Create a classification and separation benchmark set

Since classification and separation are closely related, you can use the same benchmark set golden files for both separation benchmark and classification benchmark testing.

The physical structure of your documents is not as important as it was in earlier versions of Kofax Transformation Modules. This is because the new document set structure is able to assign a class for a document rather than rely on its physical location. If however, you have a bunch of test documents that are already separated into folders that match your project class hierarchy, this is fine.

Tip Consider renaming your documents so that the name include the class name. This makes assigning a class significantly easier because you do not need to open and view each document in the Document Viewer.
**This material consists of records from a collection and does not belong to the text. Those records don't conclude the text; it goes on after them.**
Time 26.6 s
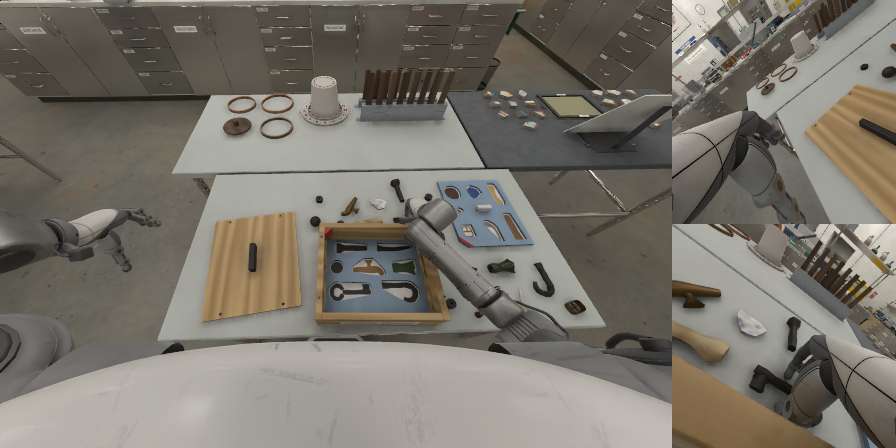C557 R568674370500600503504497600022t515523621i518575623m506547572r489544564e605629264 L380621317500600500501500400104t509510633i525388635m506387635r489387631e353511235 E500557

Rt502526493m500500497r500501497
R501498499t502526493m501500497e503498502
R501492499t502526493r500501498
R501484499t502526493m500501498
You can create a classification and separation golden files document set by following these steps:

  1. Open the Documents window if it is not already open.
  2. Add a new document set that includes the documents you want to include in your golden files.,

    Enter a descriptive name for the document subset such as Classification/Separation Golden Files.

    A new document set is added to the Documents window and expands so you can see its document subsets automatically.
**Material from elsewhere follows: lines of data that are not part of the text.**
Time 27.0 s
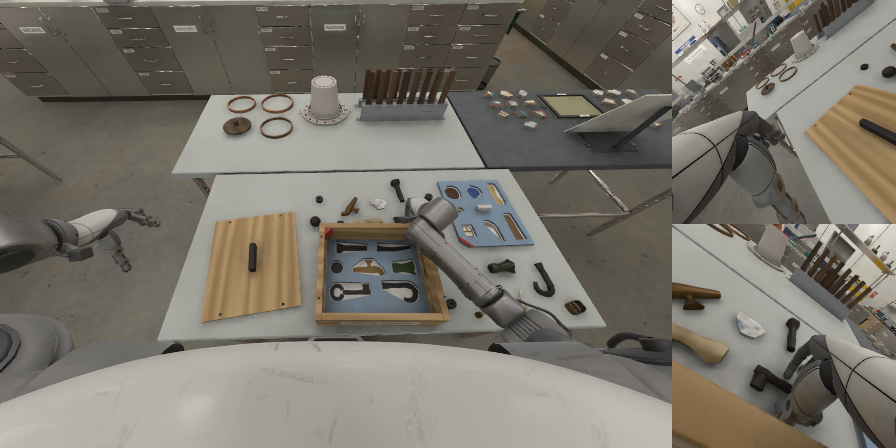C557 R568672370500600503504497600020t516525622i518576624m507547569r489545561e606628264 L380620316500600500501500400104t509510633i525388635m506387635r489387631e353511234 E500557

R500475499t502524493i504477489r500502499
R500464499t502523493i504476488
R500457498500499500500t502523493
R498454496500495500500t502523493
  3. Convert your new document set to a benchmark set.

    The document set type changes so that you can assign a classification for each document in the document set.

  4. If a different view is in use, switch to the List View Documents Window - Flat View icon.
  5. Assign a class so all documents in your benchmark set.

    Each document is assigned a class for comparison after classification.

  6. Click on your newly added document subset and click Select All Select All icon from the toolbar or press Ctrl + A.

    All documents in the selected document subset are selected in the List view.

  7. Optionally, if your documents already have recognition data, right-click the selected documents and then click Clear Classification & Extraction Data Clear Document Data icon.

    This removes any existing classification or extraction data and provides you with a clean state so you can build your golden files.

  8. Optionally, if your documents do not have recognition data, press F4 to perform recognition for the selected documents.

    If you want to select a different recognition engine, right-click on the selected Extraction Golden Files documents, click Recognize Recognize icon on the shortcut menu, and then select the desired recognition engine from the submenu.

    A progress bar is displayed showing the recognition progress.

  9. On the document shortcut menu, click Classify Test - Classify Selection icon.

    Each document in the benchmark set is assigned a classification result based on your project settings and training documents if available.

  10. Once again, click Select All Select All icon for your Classification/Separation Golden Files document subset, and then click Save All Save Document Set icon.

    All changes to the documents are saved.

  11. Compare the classification result for each document against its assigned class. If any do not match, confirm that the assigned class is correct. If the assigned class is correct, then add the mismatched to the Classification Set and repeat steps 6 - 10 until the classification result matches the assigned class for all documents in your benchmark set.
  12. If you added any documents to your Classification Set, train your project. From the Ribbon Process tab, in the Train group, select Classification Train - Classification icon.

    If Separation is enabled, the option is called Classification & Separation Train - Classification icon.

    A progress bar is displayed showing the training progress.

  13. If your project is configured for separation, you can now test your separation settings. From the Ribbon Process tab, in the Test group, click Separate Test - Separate Selection icon.
    Important For separation benchmarks, your document set cannot include any subfolders under the Root Folder. You can see the hierarchy of a document set by switching to the Hierarchy View.

    The Document Separation Results window is displayed showing the separation results.

  14. If the separation results do not match your document structure, review your document separation settings on the Project Settings - Document Separation tab.
    Tip If you are using trainable document separation, ensure that the Project Settings - Classification tab is configured to "Classify each page" for each classifier used in your project.
  15. Repeat steps 13 and 14 until your separation results are as desired.
  16. On the Ribbon Project tab, in the File group, click Save Project Save Project icon.
    Tip Create a backup copy of your processed extraction golden files. This ensures that you can always access the backup copy if something happens to the working copy.

    Your project is saved and your golden files are now ready for performing Classification and Separation benchmarks.